My buddy Dave Atkinson sent me an article from MIT’s Technology Review – scientists have discovered a way to use strands of DNA woven into fibers to make very bright white light by doping some DNA with fluorescent dyes and weaving it into a nanofiber of sorts. The DNA nanofiber is then wrapped around an ultraviolet LED – the DNA material absorbs ultraviolet waves of light and fluoresces different wavelengths of light (blue, white, or orange) according to the combination of dyes doped on the DNA. How cool is that?
The whole light emitting process is based on energy transfer. From the way I understand it, energy is transferred between the different dyes that are doped onto the DNA. Also, if that wasn’t complicated enough, the dyes will only exchange energy if they are the right distance apart, some distance between 2 and 10 nanometers. When the UV LED is shone onto the DNA fiber, one of the dyes will emit blue wavelengths of light; if the two dye molecules are the correct distance apart, the other dye will then absorb some of the blue energy and emit orange wavelengths of light.
Who got that?
From the article:
By changing the ratio of the two dyes, the researchers can alter the combined color of light that the material gives off. Varying the amount of dye also lets them make finer tweaks. For example, by increasing the proportion of dye in the DNA from 1.33 percent to 10 percent, they can change the white light from cool to warm. “As you go across the white spectrum, if you want a soft yellow-type light or blue-type light, you can get these very easily with the DNA system,” Sotzing says.
Okay – this is very interesting. I am also not a biological/chemical engineer, so my queries are only as intelligent as the things I have come to understand. My question would be about energy loss between the three materials – I have to believe that there are some photons lost between the transfer from UV to blue and to orange, right? Aaron Clapp, one of the scientists working on this at Iowa State University, also brings up an interesting point – he calls it “overly dramatic,” to quote the man:
“It’s really very cool [work], and I think that it has practical promise,” says Aaron Clapp, a professor of chemical and biological engineering at Iowa State University. “[But] it seems like an overly dramatic way of doing it.”

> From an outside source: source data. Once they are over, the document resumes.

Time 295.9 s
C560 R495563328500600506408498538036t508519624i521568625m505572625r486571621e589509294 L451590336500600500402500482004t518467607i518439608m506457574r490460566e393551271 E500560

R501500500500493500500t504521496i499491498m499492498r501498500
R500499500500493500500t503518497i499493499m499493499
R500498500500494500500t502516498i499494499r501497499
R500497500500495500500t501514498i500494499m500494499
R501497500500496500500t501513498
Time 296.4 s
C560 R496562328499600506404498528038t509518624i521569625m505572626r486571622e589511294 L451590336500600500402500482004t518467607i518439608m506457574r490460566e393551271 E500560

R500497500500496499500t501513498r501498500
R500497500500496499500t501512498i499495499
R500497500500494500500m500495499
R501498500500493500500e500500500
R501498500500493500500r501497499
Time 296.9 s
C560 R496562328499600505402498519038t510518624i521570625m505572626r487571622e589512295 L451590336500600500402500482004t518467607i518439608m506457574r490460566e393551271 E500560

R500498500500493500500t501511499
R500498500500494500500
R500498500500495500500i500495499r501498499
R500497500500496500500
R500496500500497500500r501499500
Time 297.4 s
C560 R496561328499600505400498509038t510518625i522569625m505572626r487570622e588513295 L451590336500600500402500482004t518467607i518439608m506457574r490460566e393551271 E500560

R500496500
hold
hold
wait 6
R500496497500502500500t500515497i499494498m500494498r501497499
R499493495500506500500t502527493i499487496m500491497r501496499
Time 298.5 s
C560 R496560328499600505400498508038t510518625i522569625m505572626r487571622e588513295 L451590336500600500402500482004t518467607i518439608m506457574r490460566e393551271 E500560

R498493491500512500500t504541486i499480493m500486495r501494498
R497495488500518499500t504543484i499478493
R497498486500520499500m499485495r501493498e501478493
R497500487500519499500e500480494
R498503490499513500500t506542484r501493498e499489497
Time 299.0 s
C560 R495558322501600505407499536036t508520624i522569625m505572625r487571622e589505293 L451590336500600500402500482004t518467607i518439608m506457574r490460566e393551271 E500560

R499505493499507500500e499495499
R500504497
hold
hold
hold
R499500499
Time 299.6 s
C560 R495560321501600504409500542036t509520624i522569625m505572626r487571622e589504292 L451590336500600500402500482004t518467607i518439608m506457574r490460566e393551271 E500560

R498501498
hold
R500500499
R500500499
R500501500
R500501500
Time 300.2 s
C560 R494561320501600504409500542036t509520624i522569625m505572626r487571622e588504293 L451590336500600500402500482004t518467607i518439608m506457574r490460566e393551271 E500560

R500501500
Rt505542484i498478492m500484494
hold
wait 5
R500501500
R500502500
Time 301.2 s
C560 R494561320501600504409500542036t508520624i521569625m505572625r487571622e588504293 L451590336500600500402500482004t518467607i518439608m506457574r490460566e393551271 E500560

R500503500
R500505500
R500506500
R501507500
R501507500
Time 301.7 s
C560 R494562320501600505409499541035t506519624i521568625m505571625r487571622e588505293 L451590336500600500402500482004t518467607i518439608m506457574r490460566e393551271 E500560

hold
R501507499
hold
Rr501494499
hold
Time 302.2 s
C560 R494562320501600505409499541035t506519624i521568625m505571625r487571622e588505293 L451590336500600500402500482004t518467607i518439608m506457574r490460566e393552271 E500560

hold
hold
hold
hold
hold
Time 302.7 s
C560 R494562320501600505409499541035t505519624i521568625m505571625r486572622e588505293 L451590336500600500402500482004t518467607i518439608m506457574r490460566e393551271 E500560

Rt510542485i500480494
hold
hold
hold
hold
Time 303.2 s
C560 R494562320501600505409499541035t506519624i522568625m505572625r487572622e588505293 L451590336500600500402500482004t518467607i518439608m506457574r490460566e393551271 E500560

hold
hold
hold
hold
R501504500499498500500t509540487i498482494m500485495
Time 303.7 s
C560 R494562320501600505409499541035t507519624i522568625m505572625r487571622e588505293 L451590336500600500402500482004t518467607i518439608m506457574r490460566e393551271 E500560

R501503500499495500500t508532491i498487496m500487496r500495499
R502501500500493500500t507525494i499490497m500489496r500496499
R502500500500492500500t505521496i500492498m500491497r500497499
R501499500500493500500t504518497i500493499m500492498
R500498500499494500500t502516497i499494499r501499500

Clapp speculates that instead of relying on energy transfer between the two fluorescent dyes, you could just change their ratios and get the colors you want.
However, each dye would then require a different input energy source as opposed to just one UV source, Sotzing points out. What’s more, energy transfer between two dyes gives better control over the color of the output light.
Walt says that it may be possible to use the first dye to transfer energy to multiple dyes and get an even wider range of colors. “The results reported here suggest DNA-[energy transfer] light emitters are promising,” Walt says, “but the ultimate utility will depend on factors such as lifetime and power efficiency.”
I love it when we come up with novel ways to use light. Now we’re using the delicious DNA of the salmon to make blue and orange light. Next up: roast beef sandwiches that light up my landscape lighting.